Fish are a source of fascination, but not a way of life. When he swims, it is not to quarry them, but to experience what their world is like. Cool, but dissonant. Beneath the waves, life is different than it is above. Not always good. Unreliable.
Though he loves the water, he finds sold ground preferable. He craves stability, which is not what the ocean offers. Adventure may be hard to come by, but he prefers it that way. He will seek excitement, but only when he wants it.
Being him is not the easiest thing, but he supposes that there are more difficult things. He could be one of the people in the past, who died. Or he could be one of the few who, like his father, lived. Thinking about that terrible things before his birth. But he will never understand them, because the same thing will never happen to him.
Shoal is smart enough to understand his own connection to the father he never met. He knows that the reason that his mother is in her condition is buried back then, in the past, as well. He has heard much-dramatized tales of the Mockingjay, and the rebellion that began and ended at her hands.
Perhaps it is a good thing, though, that he doesn't know the entire story. Perhaps he is better for his lack of knowledge. Perhaps all the children of the rebellion are.
Maybe, if the world can remember, but at the same time, forget, then it's scars will heal. Shoal is one of the first children born into the new age, and his task is one of acceptance. He must accept that the past is past, and prevent it from becoming the future.

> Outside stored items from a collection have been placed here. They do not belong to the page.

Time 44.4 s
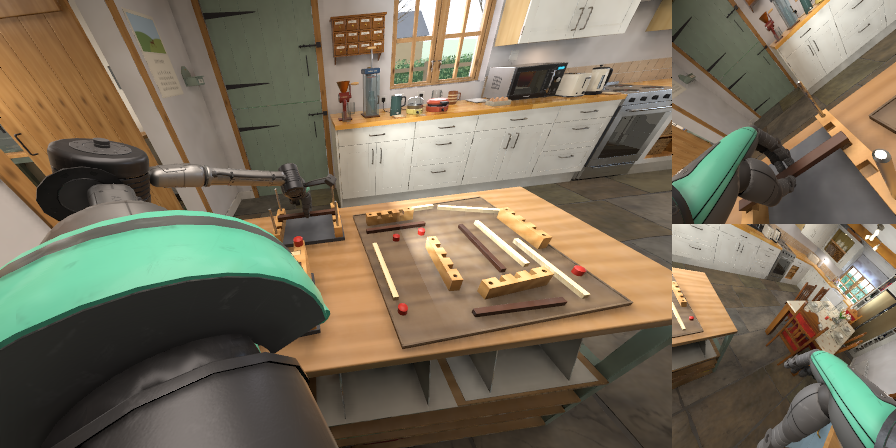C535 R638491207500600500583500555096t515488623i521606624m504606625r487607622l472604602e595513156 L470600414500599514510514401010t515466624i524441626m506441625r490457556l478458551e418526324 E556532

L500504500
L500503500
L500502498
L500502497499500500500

Whether or not compliance is easier than rebellion has yet to be determined, and the outlook is not a good one. There is no real measure by which to standardize life's ease. All of the generation are irrevocably different than their predecessors, and Shoal is no exception.
He sings the same simple songs as those children, though. He plays the same games of sharks-and-fishes, and walks the same weather-worn beach his father did.
Perhaps they are not so different.
His name is Shoal Odair. He is no more than a child, and yet, his name is an omen of change. Of the pain that will never be suffered, and the children who will never be killed.